Remembering Where You Come From…


With only a few weeks left until graduation, and even with my family reminding me, it still does not feel real that it is happening. This day will be special because I will be the first one to graduate and get a bachelor’s degree from both sides of my family. I have always imagined graduating from college since I entered high school but, I am in disbelieve that eight years have passed by so fast.

I saw it as a huge deal before but I did not find a meaning to it until my senior year of high school when I realized I need to accomplish my goals to have a better life. Growing up in a city where people are used to being comfortable and do not look beyond the city limits can make you feel out of place since you do not think similarly to them. I always felt out of place throughout my years of growing up especially being in Latino households. We bring these customs of our culture here to America and think we should continue because it’s tradition, yet we do not realize that America is a place to better ourselves.

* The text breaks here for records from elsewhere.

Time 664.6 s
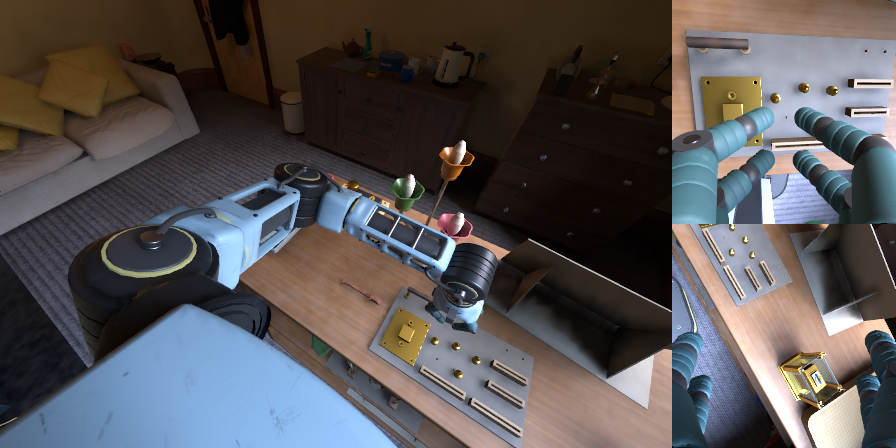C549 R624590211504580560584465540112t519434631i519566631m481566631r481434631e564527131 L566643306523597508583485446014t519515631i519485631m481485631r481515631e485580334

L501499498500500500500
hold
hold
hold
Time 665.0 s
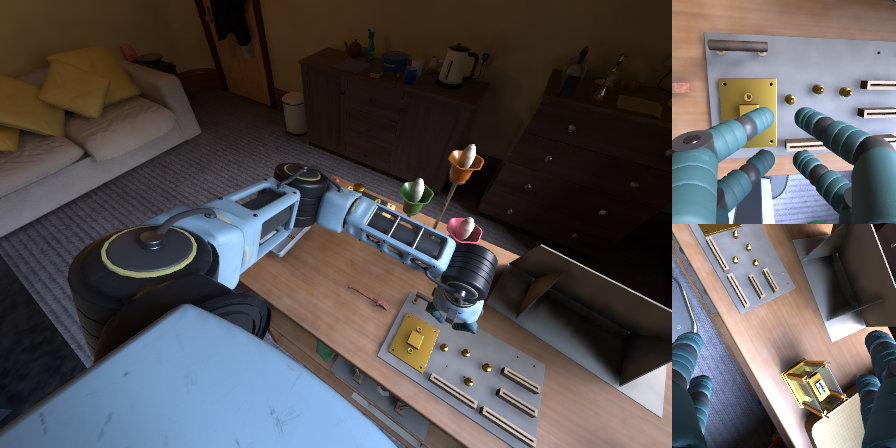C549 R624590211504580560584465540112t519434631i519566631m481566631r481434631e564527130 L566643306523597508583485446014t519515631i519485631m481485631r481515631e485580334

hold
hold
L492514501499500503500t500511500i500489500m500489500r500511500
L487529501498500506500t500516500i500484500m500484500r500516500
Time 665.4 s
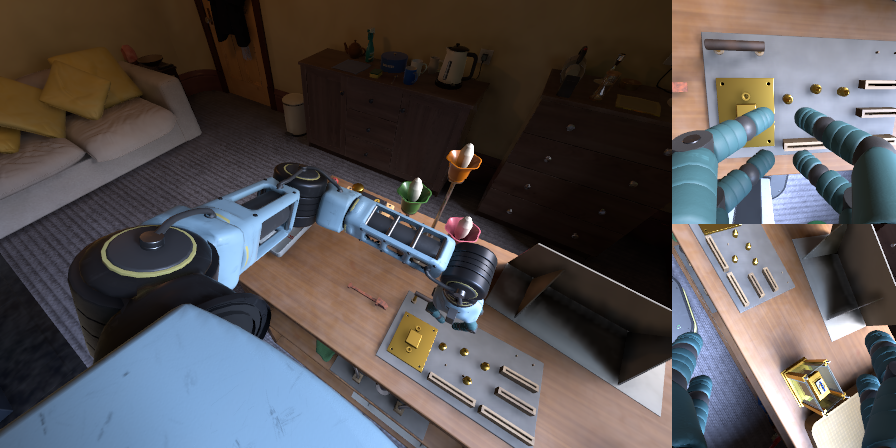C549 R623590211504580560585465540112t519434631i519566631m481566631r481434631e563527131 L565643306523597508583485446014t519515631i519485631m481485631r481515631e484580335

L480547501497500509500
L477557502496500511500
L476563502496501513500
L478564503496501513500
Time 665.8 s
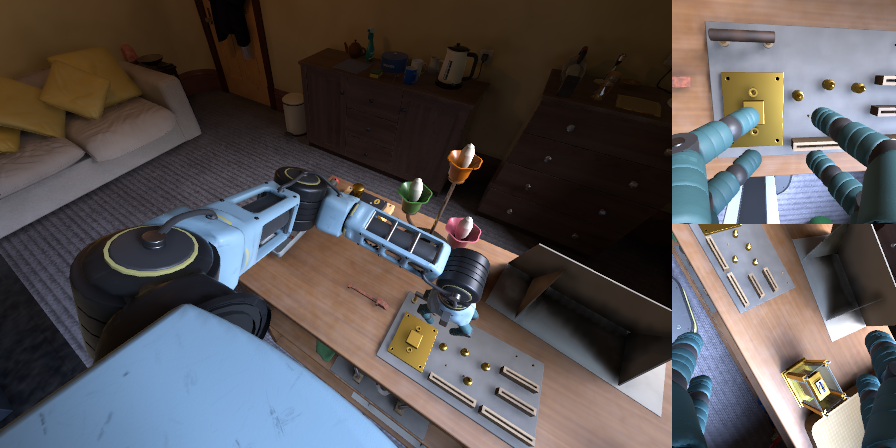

I am not only graduating college for myself but for my family and my cousins who look up to me. I want them to know that being Latina in the business industries is not easy but, it’s also not impossible.

I grew up in a machismo environment and my father did not believe in four-year colleges. The most education we would have received, if he stayed with us, would probably be a degree from a community college and we would have to figure out a way to pay for it ourselves. I am thankful now for how things turned out because my mother has been supportive throughout these years with helping me achieve my goals so far. If it was not for her than I would definitely not be graduating this May with my fellow classmates.

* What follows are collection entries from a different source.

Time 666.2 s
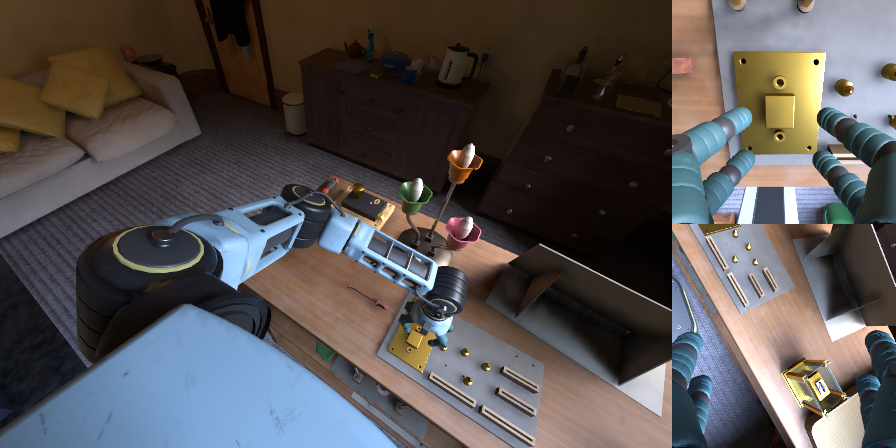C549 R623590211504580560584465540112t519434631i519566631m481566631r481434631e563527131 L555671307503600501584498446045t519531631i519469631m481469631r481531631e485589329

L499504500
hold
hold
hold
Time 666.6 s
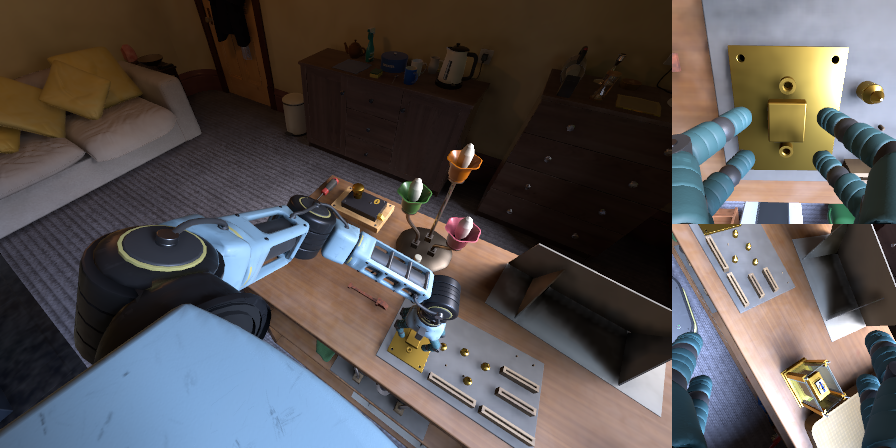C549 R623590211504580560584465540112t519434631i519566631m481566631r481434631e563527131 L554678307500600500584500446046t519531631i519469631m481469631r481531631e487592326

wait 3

My classmates have shared their stories as well and it’s surprising how much we could all relate one way or another. That is what I love about Mercy College, we get the chance to share our background and the tough situations we had to overcome to be the people who we are today.

Many of the people I graduated high school with will also be graduating this May and I could not be more proud to say that coming from a city of violence and poverty, we have made it this far. Nothing is stopping us from continuing our journey and we are not part of a simple statistic. Yet, we will always remember where we came from because, thanks to these struggles we have faced, we understand the meaning of hard work.

Although this chapter of higher education has come to an end, for now, there is still so much more to accomplish for me. I know Latinos are still lowest rank for higher education but I also know many Latinos who are graduating and pursuing bigger things for themselves. We have struggled for many years from our own families to the political views and reputations we often receive but, it does not define who we are as individuals.